Dari hal inilah maka muncul
bagaimana persoalan antara filsafat dengan wahyu, Dalam hal hubungan antara
keduanya adalah:
1. Di dalam urut-urutan kedudukan dalam humanitas
maka teologi menduduki tempat yang lebih tinggi dari filsafat, baik dikenakan
obyek pembahasannya yang bersifat gaib atas alam, maupun kerena dasar formal
yang menjadi jaminan kebenarannya yaitu firman Tuhan yang tidak mungkin salah. Sementara itu, A hanafi, M.A dalam
bukunya pengantar filsafat islam menyatakan pandangan al-Farabi bahwa tujuan
filsafat dan agama bagi al-Farabi adalah sama. Yaitu mengetahui semua wujud.
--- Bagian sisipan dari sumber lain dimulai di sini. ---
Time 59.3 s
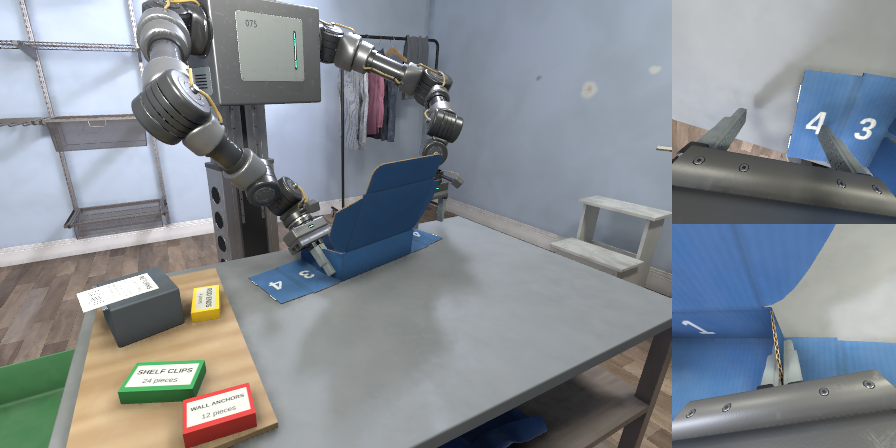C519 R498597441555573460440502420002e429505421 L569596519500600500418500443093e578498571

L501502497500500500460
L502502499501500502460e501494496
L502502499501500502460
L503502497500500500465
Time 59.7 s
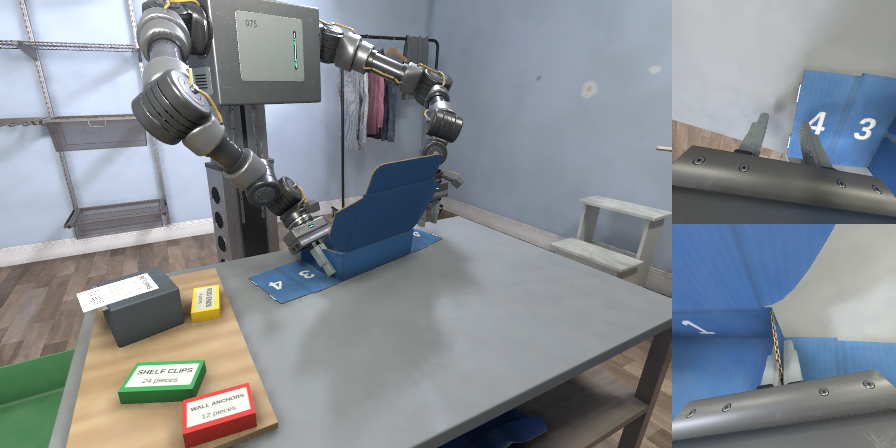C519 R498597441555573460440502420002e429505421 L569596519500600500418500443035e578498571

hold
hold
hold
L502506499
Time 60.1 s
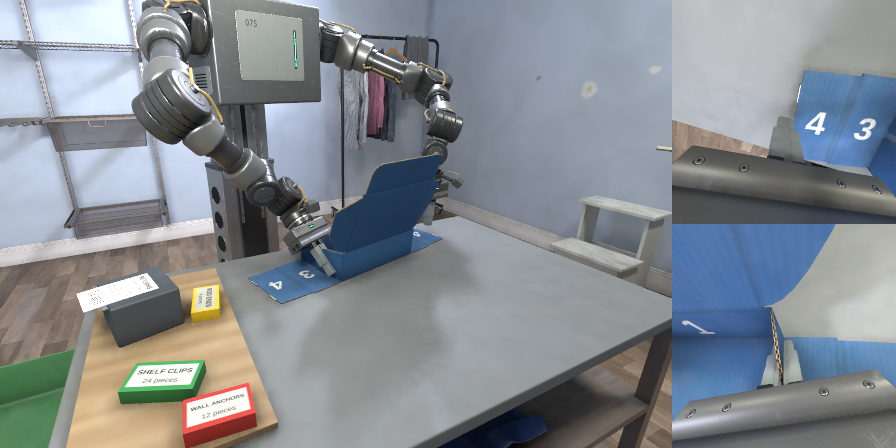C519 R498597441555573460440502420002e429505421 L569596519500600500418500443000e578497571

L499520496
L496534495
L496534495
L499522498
Hanya saja filsafat memakai dalil-dalil yang diyakini dan ditunjukkan oleh
golongan tertentu, sedang agama memakai cara Iqna'i (pemuasan perasaan) dan
kiasan-kiasan serta gambaran yang ditujukan kepada semua orang, bangsa dan
negara. Prof Ir Poedjawijatna dalam membicarakan kebenaran mengatakan sebagai
berikut:
Kebenaran sesuatu dalam agama tergantung kepada diwahyukan atau tidaknya. Yang
diwahyukan Tuhan haruslah dipercayai, oleh karena itu agama disebut
kepercayaan. Alasan filsafat untuk menerima kebenaran bukanlah kepercayaan,
akan tetapi penyelidikan sendiri. Filsafat tidak mengingkari atau mengurangi
wahyu, tetapi tidak mendasarkan penyelidikannya atas wahyu. Mungkin ada
beberapa hal yang masuk kewilayah agama yang juga diselidiki filsafat.
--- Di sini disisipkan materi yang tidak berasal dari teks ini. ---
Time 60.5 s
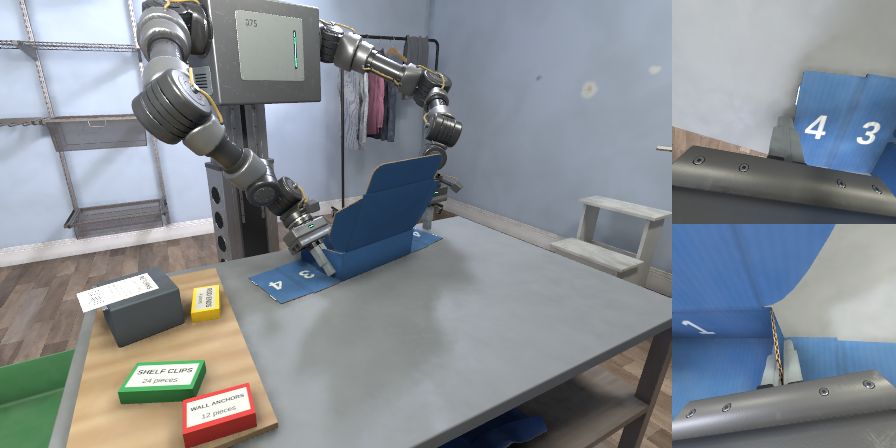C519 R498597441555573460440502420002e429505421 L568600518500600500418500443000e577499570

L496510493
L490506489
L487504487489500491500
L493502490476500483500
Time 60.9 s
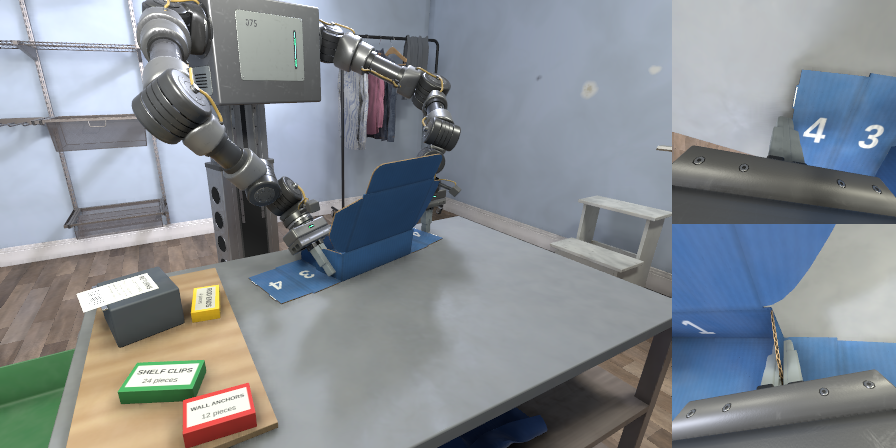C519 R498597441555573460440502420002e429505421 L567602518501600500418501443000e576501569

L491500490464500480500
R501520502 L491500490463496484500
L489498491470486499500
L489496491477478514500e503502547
Selanjutnya dikatakan bahwa antara filsafat dan agama pada pada prinsipnya
tidak ada pertentangan, karena kalau kedua-duanya memang mempunyai kebenaran,
maka kebenaran itu tentulah satu dan tidak mungkin berbeda. Tak mungkin sesuatu
itu pada prinsipnya benar dan tidak benar. Pada akhirnya secara tegas dikatakan
bahwa lapangan agama dan filsafat dalam beberapa hal mungkin sama, akan tetapi
pada dasarnya amat berlainan. filsafat berdasarkan fikiran, sedangakan agama
berdasarkan atas wahyu.
2. Kita tidak dapat mengatakan bahwa
kepercayaan agama itu telah memberi pengaruh yang positif terhadap filsafat.
Bukanlah filsafat telah mengalami perubahan dasar sehingga benar-benar
dinamakan agamis, dan dengan begitu dia bukan filsafat yang sebenarnya lagi.Di
tinjau dari sejarah, agama islam, yahudi maupun kristen yang mengajarkan
tentang hidup telah memberi pengaruh yang dalam pada pikiran-pikiran filsafat
terutama terhadap pikiran-pikiran mereka yang menganut agama tersebut.
Memang kepercayaan agama dari luar dapat
memberi arah kepada seseorang filosof dengan mengemukakan suatu obyek (tujuan)
yang akan dicapai seperti menyusun suatu pembuktian tentang adanya Tuhan,
mencari perbedaan antar alam, pribadi dan sebagainya. Hendaknya kita perhatikan
bahwa suatu kebenaran baru masuk formal dalam pandangan filsafat apabila
dimengerti dengan segala realitas atau bila kita mampu mencapai suatu proses
discursive (berpisah dari satu objek ke objek yang lain)
Apabila
kita umpamanya meyakinkan bahwa Tuhan itu ada maka dalil ini hanya akan diambil
dari filsafat dengan ukuran dimana kita membayangkan akan membuktikannya dengan
alat-alat ilmiah, jika tidak begini keadaannya maka kebenaran dalil itu
bagaimanapun juga dasarnya adalah tidak filosofis. Karena itu, maka arah
positif yang dapat diberikan oleh teologi pada filsafat bagaimanapun harganya
adalah tetap hanya merupakan suatu keadaan yang membawa filsafat kedalam suatu
suasana. Kepercayaan
merupakan sesuatu yang berjalan di muka filsafat tetapi bediri di luar apa yang
merupakan aktifitas filsafat yang sebenarnya.
Seperti yang diberitahukan oleh agama-agama samawi maka kita berada pada neveau
(tingakatan) yang lebih tinggi dari tingkatan akal murni.
Apabila teologi itu pada kenyataannya besifat
agama maka filsafat tidaklah demikian tetapi tetap bersifat rasional dan
kemanusiaan murni. Tetapi kebijaksanaan Tuhan tidaklah merusak aturan alam,
bahkan mengangkatnya.
Kebijaksanaan
Tuhan berbeda dengan aturan alam tetapi ia menerima aktivitas alam, bahkan
memperkayanya. Perkembangan seorang muslim umpamanya menghendaki agar dia
menggunakan kekuatan alam secara formal dan dalam kenyataannya memang berbeda
dengan kekuasaan Tuhan. Seseorang yang beragama islam akan dapat mengembangkan
kemampuannya secara wajar dan harmonis. Dengan begitu akan lebih sesuai dengan
kehidupan keagamaannya.
Demikinlah
perbedaan atau relevansi filsafat
dan agama, yang keduanya mempunyai titik
ketersinggungan satu sama lainnya, bahkan keduanya saling memperkuat. Hanya saja
kesalahpahaman terhadap keduanya disebabkan oleh adanya wawasan yang sempit di
antara, ilmuan, filosuf dan ulama-ulama.